高校生にも関わらず、バイトを勤しんでまで手に入れたナーヴギアとソードアート・オンラインに囚われる?
そんな馬鹿な話あってたまるか。
でも、本当に出られないのなら……
「か、帰りたい…… 嫌だ……」
HP全損=現実での死だなんて、嫌だ。
まだ高校生になったばかりで人生これからなのに。
こんなことになるならSAOなんてやるんじゃなかった。
「そうだ……! あいつは……? あいつのとこに行かないと……!」
思い出す。
このゲームを始めるきっかけになったのはある友人の誘いがあったからだ。
行かなきゃ……彼女のところに……
彼女と出会ったのは中学3年生の頃だった。
出会った当初はお互いあまり興味を持っていなかったが、ある日の休み時間に少し目に入った彼女のスマートフォンの画面が、自分がドハマリしているゲームと同じだったから、声をかけてみた。
そこから席が近いこともあって、ずっと話すようになり、色々なゲームについて語り合ったりもした。

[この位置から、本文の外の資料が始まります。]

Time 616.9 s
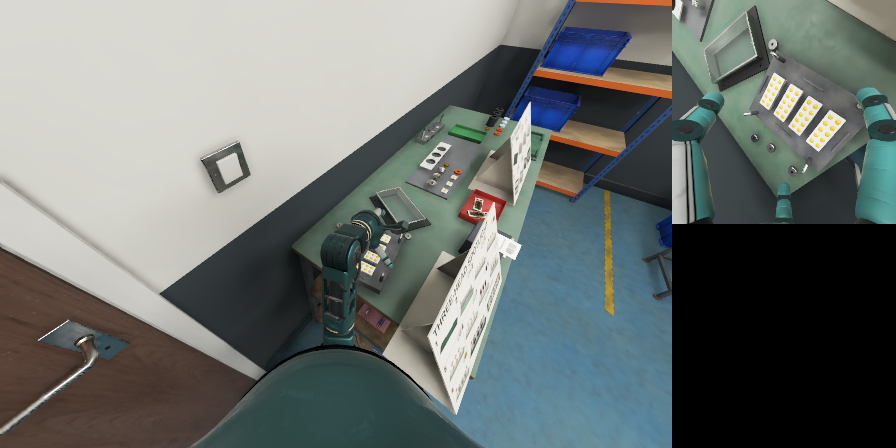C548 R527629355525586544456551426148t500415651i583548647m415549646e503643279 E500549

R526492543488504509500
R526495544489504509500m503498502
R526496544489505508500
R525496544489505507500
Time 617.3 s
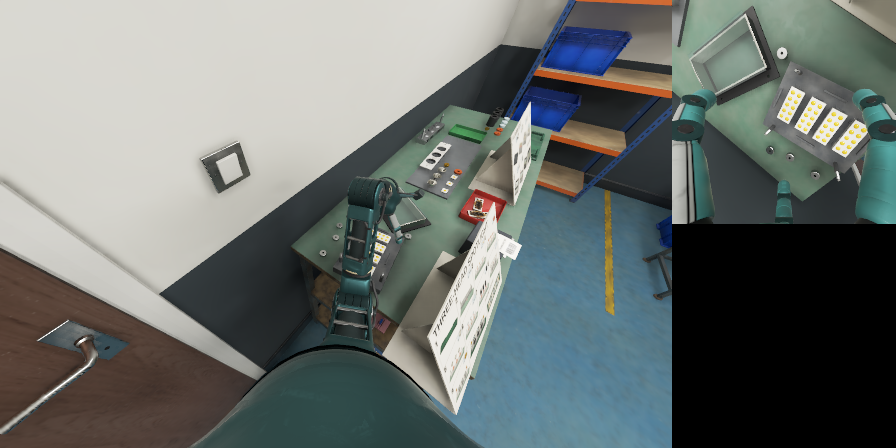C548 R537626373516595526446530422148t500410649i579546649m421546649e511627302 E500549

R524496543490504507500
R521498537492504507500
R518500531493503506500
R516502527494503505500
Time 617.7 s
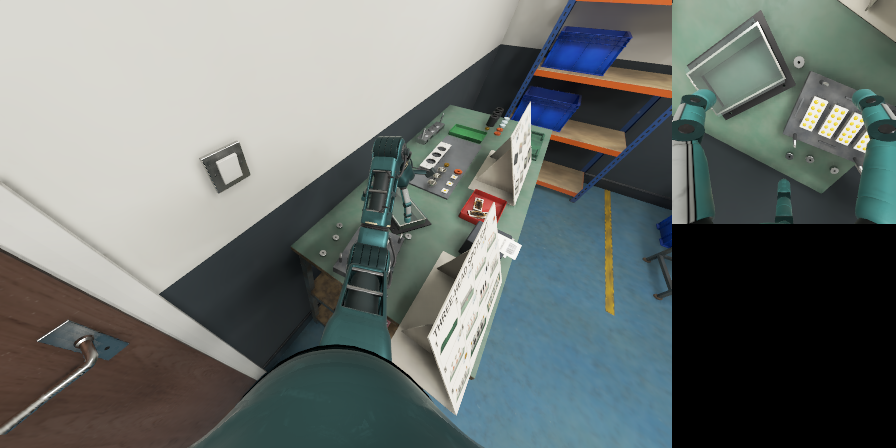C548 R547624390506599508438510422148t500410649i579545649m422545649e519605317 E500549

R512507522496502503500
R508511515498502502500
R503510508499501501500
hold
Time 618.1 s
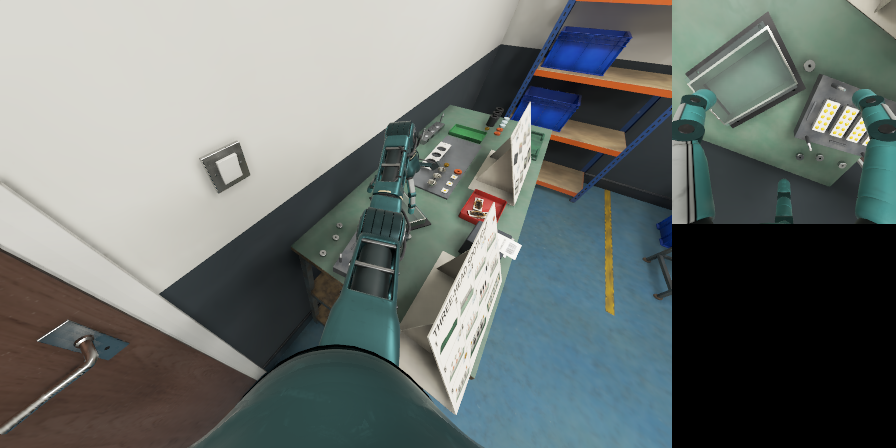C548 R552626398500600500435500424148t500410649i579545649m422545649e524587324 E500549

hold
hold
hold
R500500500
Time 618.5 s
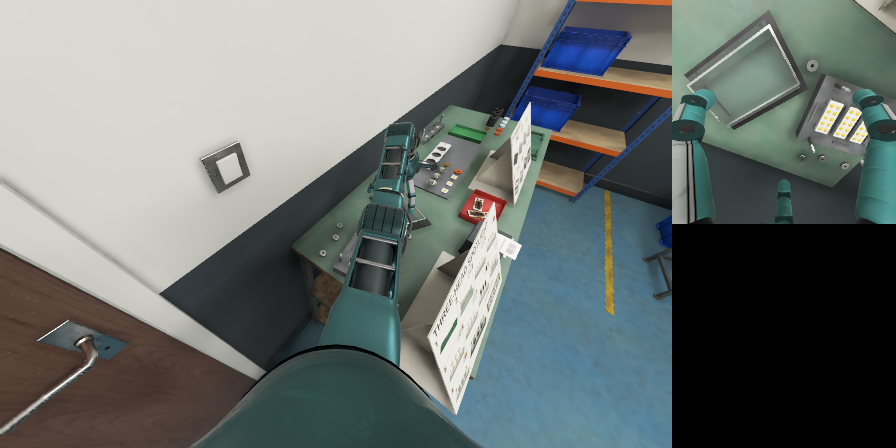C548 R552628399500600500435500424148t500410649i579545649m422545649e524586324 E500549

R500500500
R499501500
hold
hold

そんな話題のひとつにこのソードアート・オンラインがあった。
ゲームの世界に入り込めるなんて夢見たい!なんて話から、2人で一緒にやろう!となり今に至る。
「どこだ……! どこにいる……!?」
見た目は茅場晶彦によって現実世界と同じになっている。
うるさい広場を見渡して彼女を探す。
キャラクターの名前もわからないし、本当にログインしたかもわかっていない。
けれど、探さなければという使命感が俺を掻き立てる。
だが……
見つからないまま、1ヶ月が経った……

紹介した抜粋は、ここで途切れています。